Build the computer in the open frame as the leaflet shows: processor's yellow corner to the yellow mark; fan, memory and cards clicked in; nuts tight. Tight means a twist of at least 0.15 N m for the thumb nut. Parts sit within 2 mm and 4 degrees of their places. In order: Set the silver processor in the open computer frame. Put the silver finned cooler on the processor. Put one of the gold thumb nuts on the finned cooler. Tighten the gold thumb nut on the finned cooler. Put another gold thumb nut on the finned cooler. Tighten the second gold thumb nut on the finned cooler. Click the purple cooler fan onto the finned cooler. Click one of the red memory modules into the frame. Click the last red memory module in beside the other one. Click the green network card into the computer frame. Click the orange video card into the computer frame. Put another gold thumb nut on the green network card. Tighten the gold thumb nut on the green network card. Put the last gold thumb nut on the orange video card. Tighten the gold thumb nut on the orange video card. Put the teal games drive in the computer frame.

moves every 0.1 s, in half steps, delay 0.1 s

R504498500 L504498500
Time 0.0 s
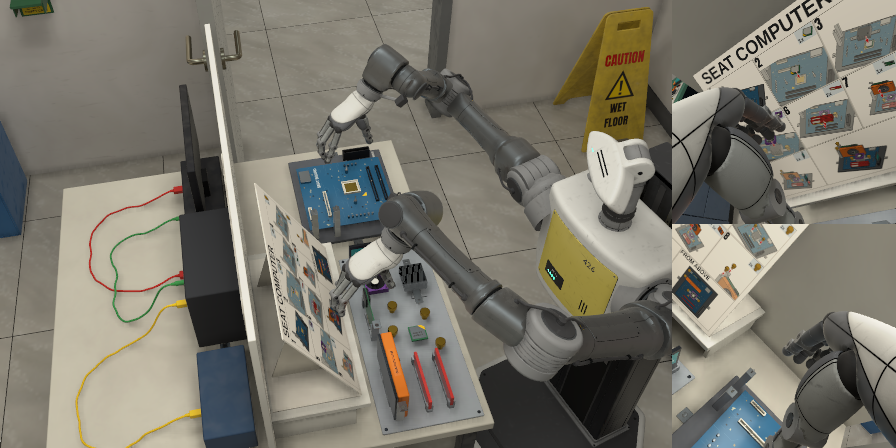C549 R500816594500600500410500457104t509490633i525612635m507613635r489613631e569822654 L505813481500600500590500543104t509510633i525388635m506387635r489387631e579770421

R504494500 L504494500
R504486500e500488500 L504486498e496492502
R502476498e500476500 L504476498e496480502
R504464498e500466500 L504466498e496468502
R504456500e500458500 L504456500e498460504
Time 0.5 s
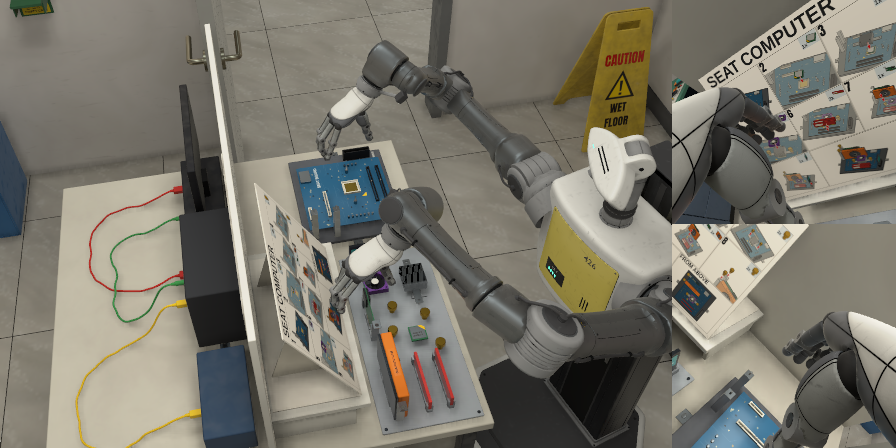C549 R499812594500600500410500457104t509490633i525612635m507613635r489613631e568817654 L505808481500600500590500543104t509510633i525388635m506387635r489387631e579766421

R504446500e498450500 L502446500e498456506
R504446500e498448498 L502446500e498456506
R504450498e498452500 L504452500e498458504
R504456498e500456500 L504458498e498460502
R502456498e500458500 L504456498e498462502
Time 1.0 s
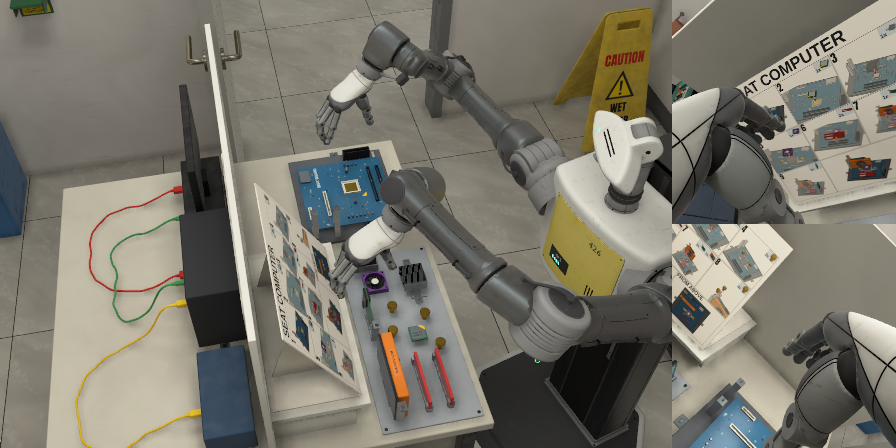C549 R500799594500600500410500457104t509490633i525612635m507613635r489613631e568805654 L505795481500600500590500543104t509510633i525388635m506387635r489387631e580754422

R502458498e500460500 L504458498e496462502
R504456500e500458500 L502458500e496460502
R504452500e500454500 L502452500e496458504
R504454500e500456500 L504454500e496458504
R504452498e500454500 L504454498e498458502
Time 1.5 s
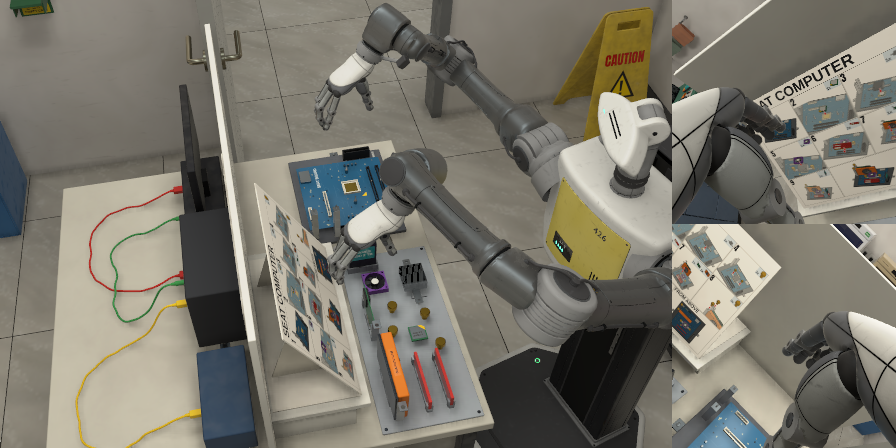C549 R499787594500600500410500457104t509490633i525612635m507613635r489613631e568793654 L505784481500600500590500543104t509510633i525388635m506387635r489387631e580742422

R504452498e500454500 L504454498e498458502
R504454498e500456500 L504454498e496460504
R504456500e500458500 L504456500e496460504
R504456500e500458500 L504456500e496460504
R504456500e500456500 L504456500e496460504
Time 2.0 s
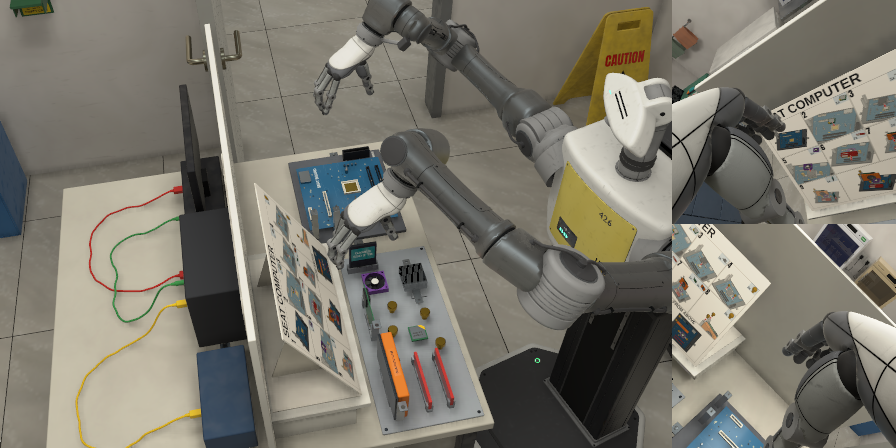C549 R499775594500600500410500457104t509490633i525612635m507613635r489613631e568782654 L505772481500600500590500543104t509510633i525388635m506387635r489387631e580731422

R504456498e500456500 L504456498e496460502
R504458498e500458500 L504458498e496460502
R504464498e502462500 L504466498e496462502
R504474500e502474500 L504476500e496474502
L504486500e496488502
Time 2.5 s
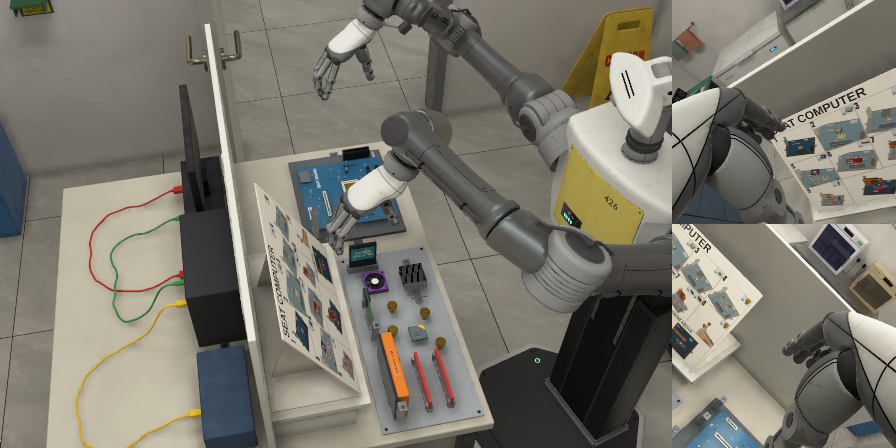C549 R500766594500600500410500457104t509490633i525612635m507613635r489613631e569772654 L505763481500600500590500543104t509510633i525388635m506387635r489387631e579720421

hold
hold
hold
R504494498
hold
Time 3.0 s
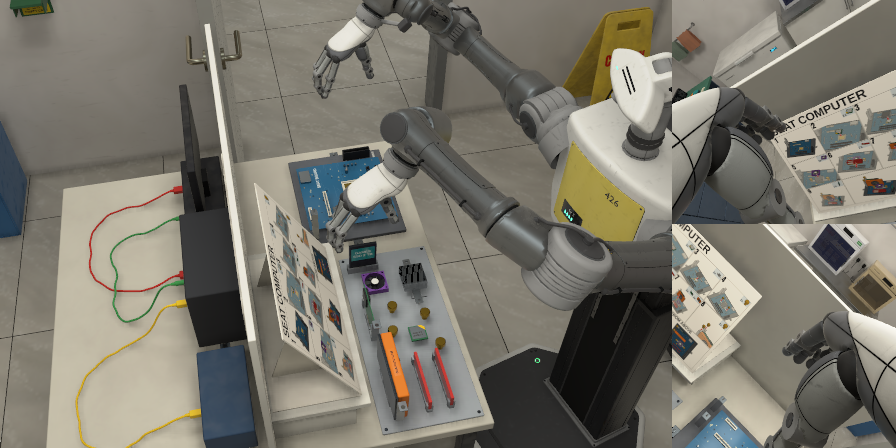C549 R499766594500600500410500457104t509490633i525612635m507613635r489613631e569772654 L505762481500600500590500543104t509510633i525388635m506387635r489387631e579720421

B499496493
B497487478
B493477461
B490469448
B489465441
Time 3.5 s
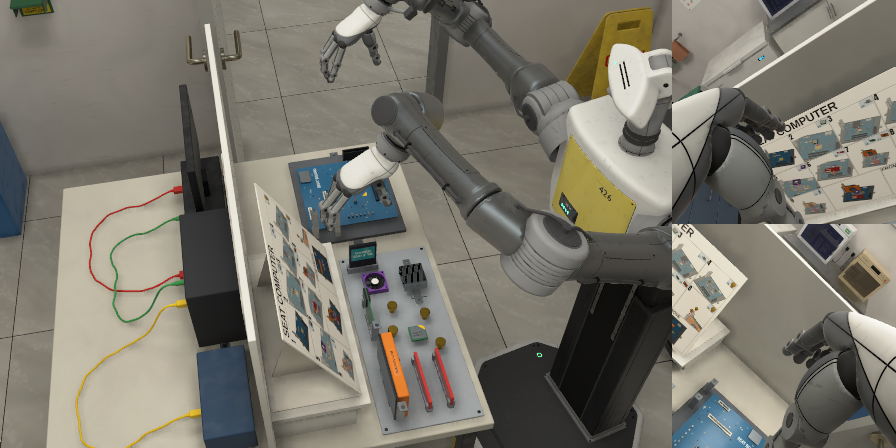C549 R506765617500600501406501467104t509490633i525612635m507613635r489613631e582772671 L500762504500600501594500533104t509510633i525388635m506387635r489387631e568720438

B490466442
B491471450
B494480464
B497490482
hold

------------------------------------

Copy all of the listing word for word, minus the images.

Build the computer in the open frame as the leaflet shows: processor's yellow corner to the yellow mark; fan, memory and cards clicked in; nuts tight. Tight means a twist of at least 0.15 N m for the thumb nut. Parts sit within 2 mm and 4 degrees of their places. In order: Set the silver processor in the open computer frame. Put the silver finned cooler on the processor. Put one of the gold thumb nuts on the finned cooler. Tighten the gold thumb nut on the finned cooler. Put another gold thumb nut on the finned cooler. Tighten the second gold thumb nut on the finned cooler. Click the purple cooler fan onto the finned cooler. Click one of the red memory modules into the frame. Click the last red memory module in beside the other one. Click the green network card into the computer frame. Click the orange video card into the computer frame. Put another gold thumb nut on the green network card. Tighten the gold thumb nut on the green network card. Put the last gold thumb nut on the orange video card. Tighten the gold thumb nut on the orange video card. Put the teal games drive in the computer frame.

moves every 0.1 s, in half steps, delay 0.1 s

R504498500 L504498500
Time 0.0 s
C549 R500816594500600500410500457104t509490633i525612635m507613635r489613631e569822654 L505813481500600500590500543104t509510633i525388635m506387635r489387631e579770421

R504494500 L504494500
R504486500e500488500 L504486498e496492502
R502476498e500476500 L504476498e496480502
R504464498e500466500 L504466498e496468502
R504456500e500458500 L504456500e498460504
Time 0.5 s
C549 R499812594500600500410500457104t509490633i525612635m507613635r489613631e568817654 L505808481500600500590500543104t509510633i525388635m506387635r489387631e579766421

R504446500e498450500 L502446500e498456506
R504446500e498448498 L502446500e498456506
R504450498e498452500 L504452500e498458504
R504456498e500456500 L504458498e498460502
R502456498e500458500 L504456498e498462502
Time 1.0 s
C549 R500799594500600500410500457104t509490633i525612635m507613635r489613631e568805654 L505795481500600500590500543104t509510633i525388635m506387635r489387631e580754422

R502458498e500460500 L504458498e496462502
R504456500e500458500 L502458500e496460502
R504452500e500454500 L502452500e496458504
R504454500e500456500 L504454500e496458504
R504452498e500454500 L504454498e498458502
Time 1.5 s
C549 R499787594500600500410500457104t509490633i525612635m507613635r489613631e568793654 L505784481500600500590500543104t509510633i525388635m506387635r489387631e580742422

R504452498e500454500 L504454498e498458502
R504454498e500456500 L504454498e496460504
R504456500e500458500 L504456500e496460504
R504456500e500458500 L504456500e496460504
R504456500e500456500 L504456500e496460504
Time 2.0 s
C549 R499775594500600500410500457104t509490633i525612635m507613635r489613631e568782654 L505772481500600500590500543104t509510633i525388635m506387635r489387631e580731422

R504456498e500456500 L504456498e496460502
R504458498e500458500 L504458498e496460502
R504464498e502462500 L504466498e496462502
R504474500e502474500 L504476500e496474502
L504486500e496488502
Time 2.5 s
C549 R500766594500600500410500457104t509490633i525612635m507613635r489613631e569772654 L505763481500600500590500543104t509510633i525388635m506387635r489387631e579720421

hold
hold
hold
R504494498
hold
Time 3.0 s
C549 R499766594500600500410500457104t509490633i525612635m507613635r489613631e569772654 L505762481500600500590500543104t509510633i525388635m506387635r489387631e579720421

B499496493
B497487478
B493477461
B490469448
B489465441
Time 3.5 s
C549 R506765617500600501406501467104t509490633i525612635m507613635r489613631e582772671 L500762504500600501594500533104t509510633i525388635m506387635r489387631e568720438

B490466442
B491471450
B494480464
B497490482
hold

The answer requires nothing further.